The Drug and Alcohol Program Advisors on board the amphibious assault ship USS Boxer (LHD 4) have been working hard to ensure Sailors are staying out of trouble with drugs and alcohol.

The DAPAs’ mission is to minimize the negative effects associated with alcohol, tobacco and other drugs and the education of the crew on these topics.

Command DAPA, NCC(SW/AW) Andre Brown and his team of three assistants have been promoting awareness and de-glamorization through training and events.

Their work has helped lower driving under the influence incidents over the past several months.

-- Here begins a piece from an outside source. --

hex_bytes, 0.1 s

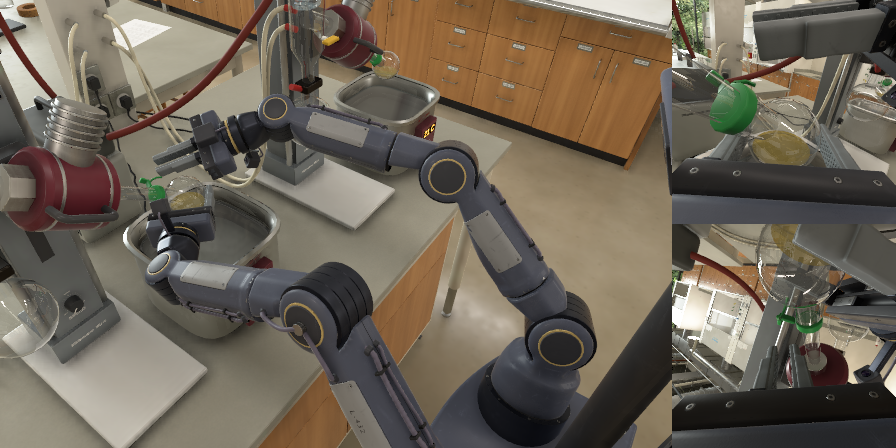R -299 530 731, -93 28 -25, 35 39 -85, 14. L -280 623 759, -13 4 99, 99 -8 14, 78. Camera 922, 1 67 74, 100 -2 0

The ship was averaging one DUI per week from August 2009, when the ship returned from deployment, to January 2010. Since then, Boxer has now gone more that 115 days without a DUI and more than 95 without an alcohol related incident, an achievement Brown attributes to the work of his assistants.

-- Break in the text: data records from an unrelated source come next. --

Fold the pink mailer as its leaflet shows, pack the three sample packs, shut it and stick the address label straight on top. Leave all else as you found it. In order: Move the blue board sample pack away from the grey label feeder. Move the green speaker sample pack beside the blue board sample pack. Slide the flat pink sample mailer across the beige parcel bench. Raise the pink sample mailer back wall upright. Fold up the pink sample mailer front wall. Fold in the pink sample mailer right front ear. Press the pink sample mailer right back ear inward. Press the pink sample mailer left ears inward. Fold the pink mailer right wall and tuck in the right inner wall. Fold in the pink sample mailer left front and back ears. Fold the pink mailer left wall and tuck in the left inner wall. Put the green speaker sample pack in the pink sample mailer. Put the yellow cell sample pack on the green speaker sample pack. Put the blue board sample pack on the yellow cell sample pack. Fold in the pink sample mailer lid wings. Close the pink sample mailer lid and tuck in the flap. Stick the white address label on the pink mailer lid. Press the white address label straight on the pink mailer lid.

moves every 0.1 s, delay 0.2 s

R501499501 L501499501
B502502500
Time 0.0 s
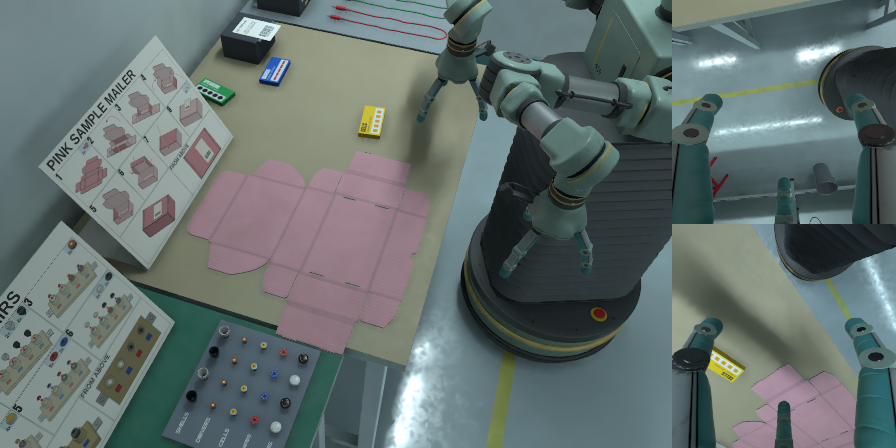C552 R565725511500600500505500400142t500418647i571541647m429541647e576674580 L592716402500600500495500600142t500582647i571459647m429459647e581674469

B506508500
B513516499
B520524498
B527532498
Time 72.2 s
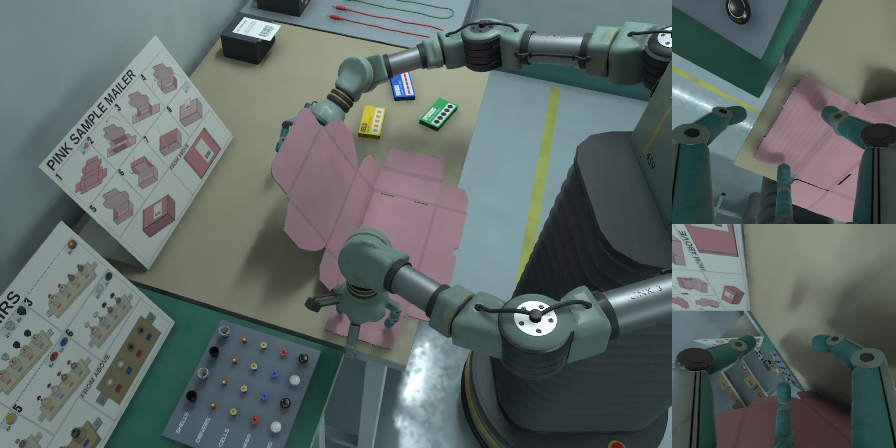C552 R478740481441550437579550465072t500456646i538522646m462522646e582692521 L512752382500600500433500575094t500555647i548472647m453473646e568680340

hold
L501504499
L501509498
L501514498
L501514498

They have made DAPAs into a helpful asset, rather than someone you go see when you get in trouble, he said.

“We are trying to publicize all of the alcohol-free activities that are provided by MWR,” said HM1 Joshua Dominique, who serves as the training coordinator for the program.

They also wrote a command alcohol abuse instruction and are working on a command prevention plan, he said.

Dominique also acknowledged that the Navy instruction that states Sailors will be separated after their second DUI has made people more cautious about drinking and driving because now their careers are at stake.

Brown added that the Navy's “Right Spirit” campaign, which promotes abstinence from drinking, has also helped as has the “That Guy” campaign which shows the embarrassing reality of getting drunk. Brown and his team recently held and alchohol awareness fair on the ship’s pier to give information and options to Sailors interested in learning about alternatives to drinking. He is happy if even just one person is helped, he said. More events are also being planned including some with Mothers Against Drunk Driving and the California Highway Patrol.

He worries however, that incidents may increase again due to the increased work load and operations tempo as the ship prepares for certifications, inspections and deployment.

“You can't force people to make the right choices, but you can offer them training, options resources and tough love,” said Brown.

Courses like Prevent and Aware are offered to junior Sailors to help educate them and ADAMS for supervisors is offered to help teach more senior Sailors how to recognize problems and what they can do to help.

“Anyone can be an advocate and help others become aware of problems,” said Dominique.

There are also courses for those Sailors who wish to become DAPAs including ADAMS for facilitators, the DAPA course and the Prevention Specialist course.